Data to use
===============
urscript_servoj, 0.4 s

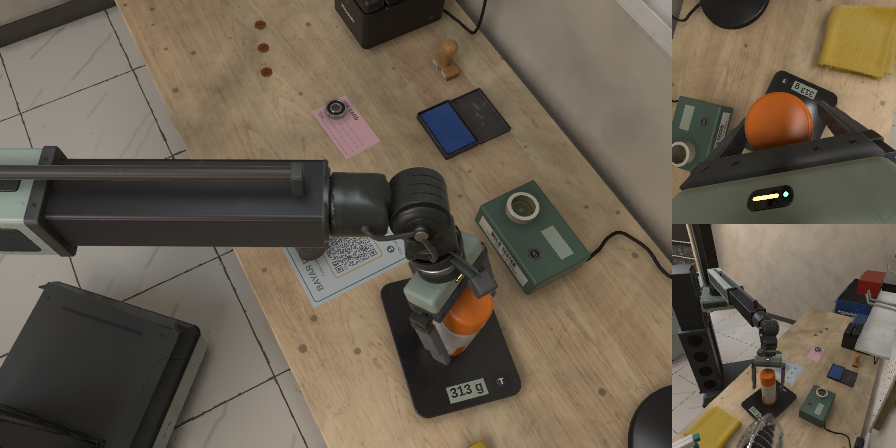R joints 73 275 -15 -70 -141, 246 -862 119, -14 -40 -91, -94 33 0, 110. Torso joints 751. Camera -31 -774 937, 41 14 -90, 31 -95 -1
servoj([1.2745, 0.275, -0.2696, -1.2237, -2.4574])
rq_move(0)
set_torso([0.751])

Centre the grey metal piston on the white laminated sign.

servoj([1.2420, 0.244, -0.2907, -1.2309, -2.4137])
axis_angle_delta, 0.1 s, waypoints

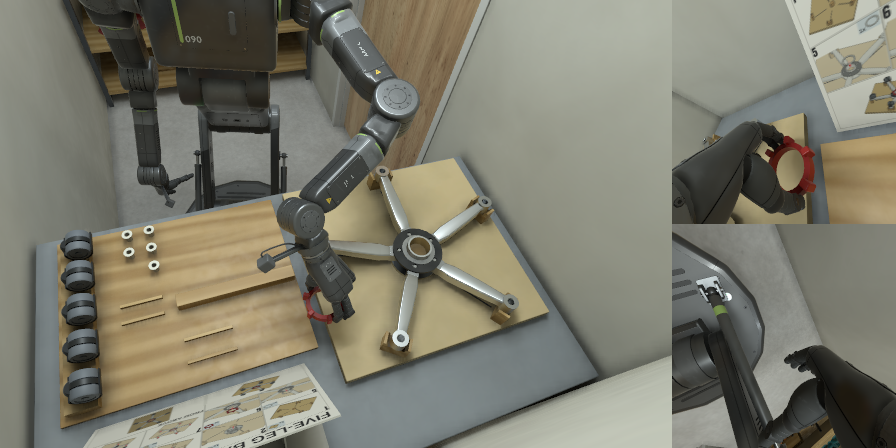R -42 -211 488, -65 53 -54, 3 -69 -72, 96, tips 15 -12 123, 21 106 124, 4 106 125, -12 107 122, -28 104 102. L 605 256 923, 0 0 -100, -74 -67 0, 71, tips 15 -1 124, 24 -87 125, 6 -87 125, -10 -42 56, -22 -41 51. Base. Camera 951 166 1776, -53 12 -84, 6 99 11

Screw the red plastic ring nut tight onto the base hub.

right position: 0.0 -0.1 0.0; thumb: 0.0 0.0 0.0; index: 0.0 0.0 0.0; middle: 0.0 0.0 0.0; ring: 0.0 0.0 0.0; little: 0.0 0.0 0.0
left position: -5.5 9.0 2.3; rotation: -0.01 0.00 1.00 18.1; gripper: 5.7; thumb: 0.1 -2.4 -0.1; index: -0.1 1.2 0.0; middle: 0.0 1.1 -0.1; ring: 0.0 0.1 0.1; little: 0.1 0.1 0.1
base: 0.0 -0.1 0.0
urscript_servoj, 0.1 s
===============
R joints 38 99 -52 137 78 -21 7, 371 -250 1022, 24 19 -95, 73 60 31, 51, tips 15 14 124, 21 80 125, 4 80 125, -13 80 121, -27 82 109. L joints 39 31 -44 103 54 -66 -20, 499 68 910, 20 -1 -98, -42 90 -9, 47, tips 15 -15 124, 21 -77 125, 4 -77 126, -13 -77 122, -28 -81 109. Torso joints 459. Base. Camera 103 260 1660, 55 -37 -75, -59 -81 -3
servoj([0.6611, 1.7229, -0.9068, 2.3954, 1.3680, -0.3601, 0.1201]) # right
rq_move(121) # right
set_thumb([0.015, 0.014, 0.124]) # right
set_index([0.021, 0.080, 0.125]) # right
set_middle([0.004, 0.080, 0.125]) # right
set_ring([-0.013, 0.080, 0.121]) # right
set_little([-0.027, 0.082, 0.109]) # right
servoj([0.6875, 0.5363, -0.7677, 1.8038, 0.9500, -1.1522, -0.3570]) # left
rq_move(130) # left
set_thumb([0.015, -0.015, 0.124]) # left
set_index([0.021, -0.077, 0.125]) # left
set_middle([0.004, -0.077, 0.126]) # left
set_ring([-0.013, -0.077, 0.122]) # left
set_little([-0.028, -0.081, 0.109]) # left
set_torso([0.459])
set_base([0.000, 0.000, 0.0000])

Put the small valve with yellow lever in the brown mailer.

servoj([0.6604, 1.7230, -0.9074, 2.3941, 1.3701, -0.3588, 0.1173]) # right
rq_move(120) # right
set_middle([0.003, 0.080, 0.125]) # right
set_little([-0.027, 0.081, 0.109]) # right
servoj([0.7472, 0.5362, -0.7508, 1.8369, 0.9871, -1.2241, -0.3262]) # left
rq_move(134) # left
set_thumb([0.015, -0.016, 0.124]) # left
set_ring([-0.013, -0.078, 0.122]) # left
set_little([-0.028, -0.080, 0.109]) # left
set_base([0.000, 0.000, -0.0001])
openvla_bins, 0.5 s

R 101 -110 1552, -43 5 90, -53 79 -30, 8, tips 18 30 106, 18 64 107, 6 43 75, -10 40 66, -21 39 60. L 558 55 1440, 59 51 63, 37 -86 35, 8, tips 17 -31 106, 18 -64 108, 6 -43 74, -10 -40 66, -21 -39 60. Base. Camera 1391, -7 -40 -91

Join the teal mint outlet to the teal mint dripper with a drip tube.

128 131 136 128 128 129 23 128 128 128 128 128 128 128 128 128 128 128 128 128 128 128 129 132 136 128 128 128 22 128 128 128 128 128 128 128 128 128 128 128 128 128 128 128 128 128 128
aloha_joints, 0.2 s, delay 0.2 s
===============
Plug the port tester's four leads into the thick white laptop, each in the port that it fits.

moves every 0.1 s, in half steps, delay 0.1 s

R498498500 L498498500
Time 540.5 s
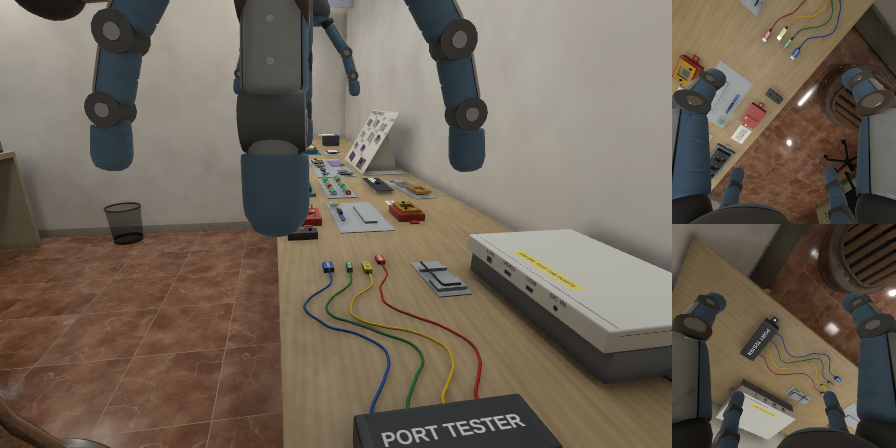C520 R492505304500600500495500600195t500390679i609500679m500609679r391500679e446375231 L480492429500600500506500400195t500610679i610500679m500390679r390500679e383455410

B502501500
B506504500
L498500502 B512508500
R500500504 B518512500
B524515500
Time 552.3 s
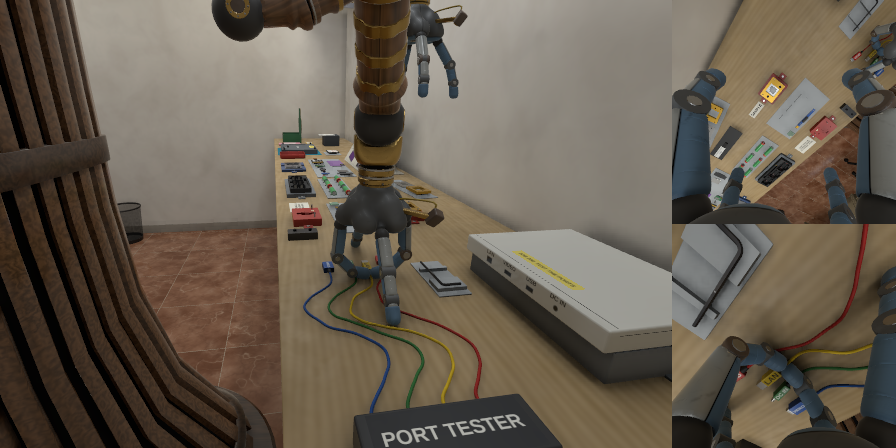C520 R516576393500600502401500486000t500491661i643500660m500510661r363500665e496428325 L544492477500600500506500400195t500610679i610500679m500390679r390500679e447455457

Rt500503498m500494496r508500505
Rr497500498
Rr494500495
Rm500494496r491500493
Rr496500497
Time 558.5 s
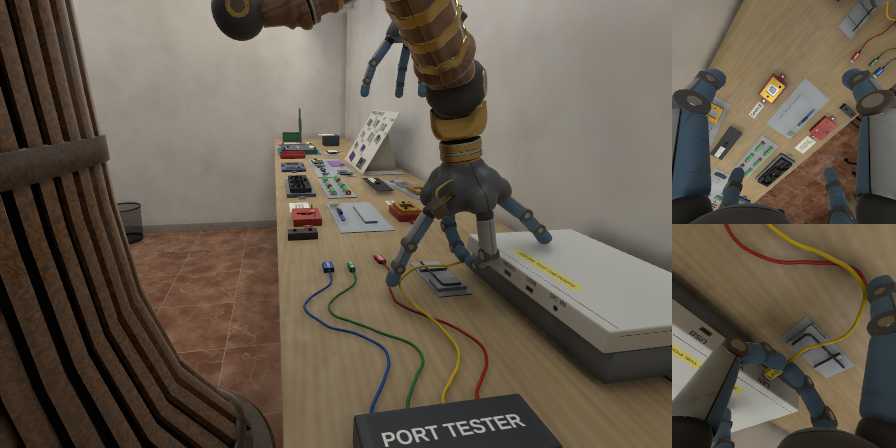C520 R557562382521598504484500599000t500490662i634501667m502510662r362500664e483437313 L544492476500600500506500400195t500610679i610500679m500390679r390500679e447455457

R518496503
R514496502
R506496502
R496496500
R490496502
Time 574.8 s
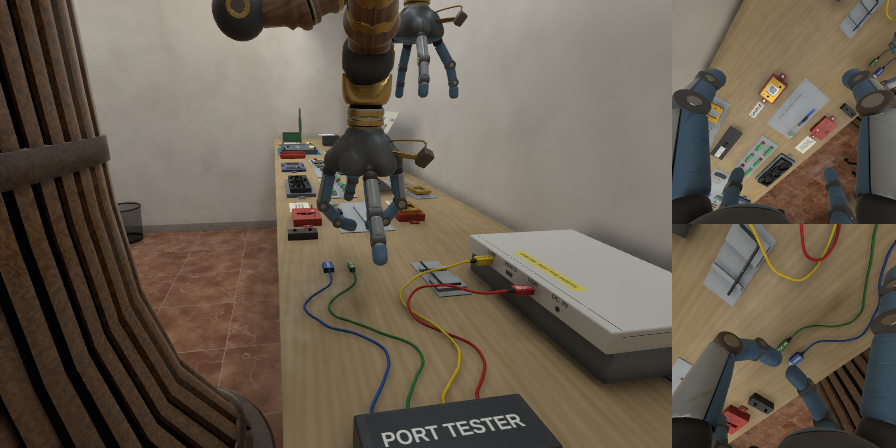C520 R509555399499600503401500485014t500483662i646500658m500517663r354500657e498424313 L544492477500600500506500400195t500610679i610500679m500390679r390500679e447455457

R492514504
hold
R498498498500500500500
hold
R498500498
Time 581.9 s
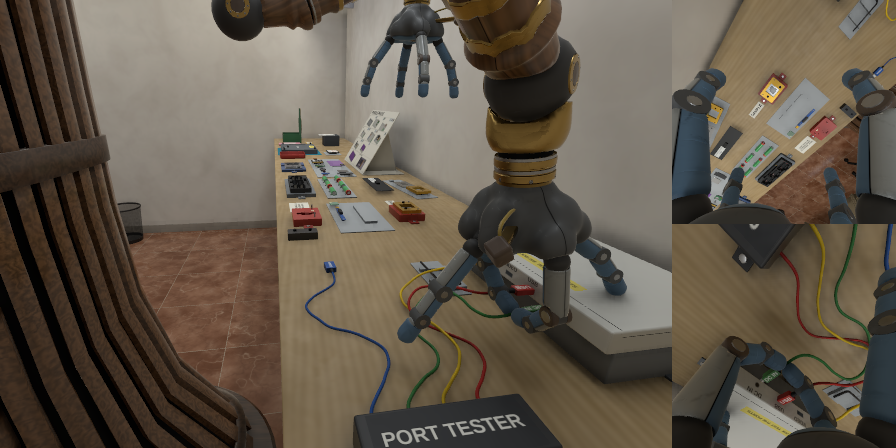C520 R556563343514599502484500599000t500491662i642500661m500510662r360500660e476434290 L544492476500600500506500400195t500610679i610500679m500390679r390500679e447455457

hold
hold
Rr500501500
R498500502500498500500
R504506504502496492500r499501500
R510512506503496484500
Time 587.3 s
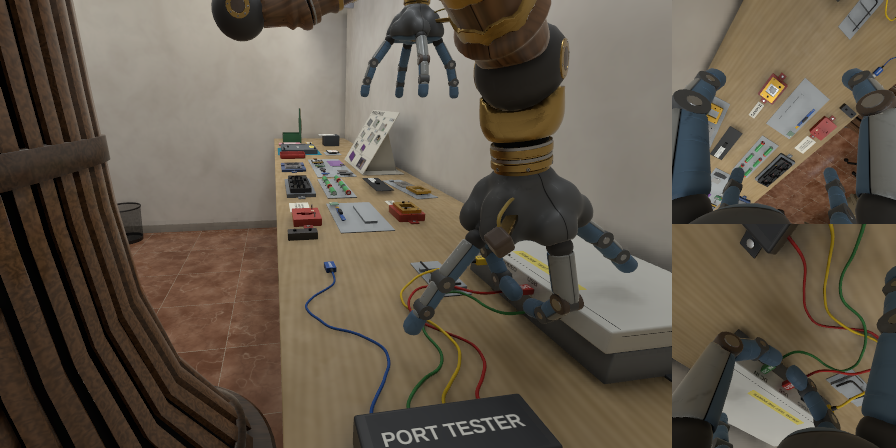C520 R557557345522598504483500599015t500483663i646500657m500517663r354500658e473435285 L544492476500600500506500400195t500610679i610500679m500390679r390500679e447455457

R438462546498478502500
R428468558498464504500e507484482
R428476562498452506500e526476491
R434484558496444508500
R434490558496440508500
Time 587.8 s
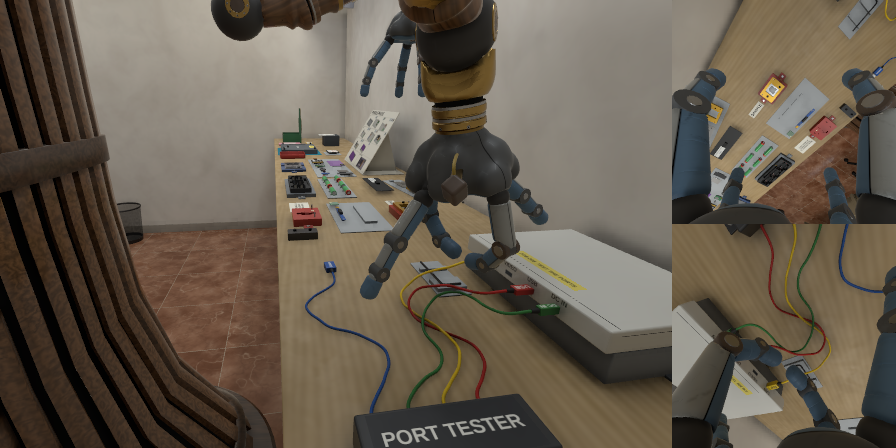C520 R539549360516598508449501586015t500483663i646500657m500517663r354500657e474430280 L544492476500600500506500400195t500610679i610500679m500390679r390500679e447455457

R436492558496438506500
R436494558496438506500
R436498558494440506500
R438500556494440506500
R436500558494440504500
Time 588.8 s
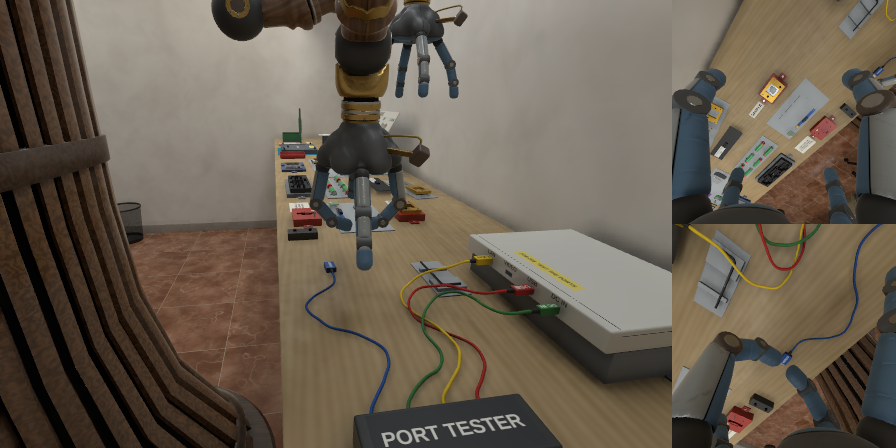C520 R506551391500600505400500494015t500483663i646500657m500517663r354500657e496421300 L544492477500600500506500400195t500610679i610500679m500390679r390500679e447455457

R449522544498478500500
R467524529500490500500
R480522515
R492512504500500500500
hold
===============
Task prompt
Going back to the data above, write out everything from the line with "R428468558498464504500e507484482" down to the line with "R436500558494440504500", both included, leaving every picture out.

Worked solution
R428468558498464504500e507484482
R428476562498452506500e526476491
R434484558496444508500
R434490558496440508500
Time 587.8 s
C520 R539549360516598508449501586015t500483663i646500657m500517663r354500657e474430280 L544492476500600500506500400195t500610679i610500679m500390679r390500679e447455457

R436492558496438506500
R436494558496438506500
R436498558494440506500
R438500556494440506500
R436500558494440504500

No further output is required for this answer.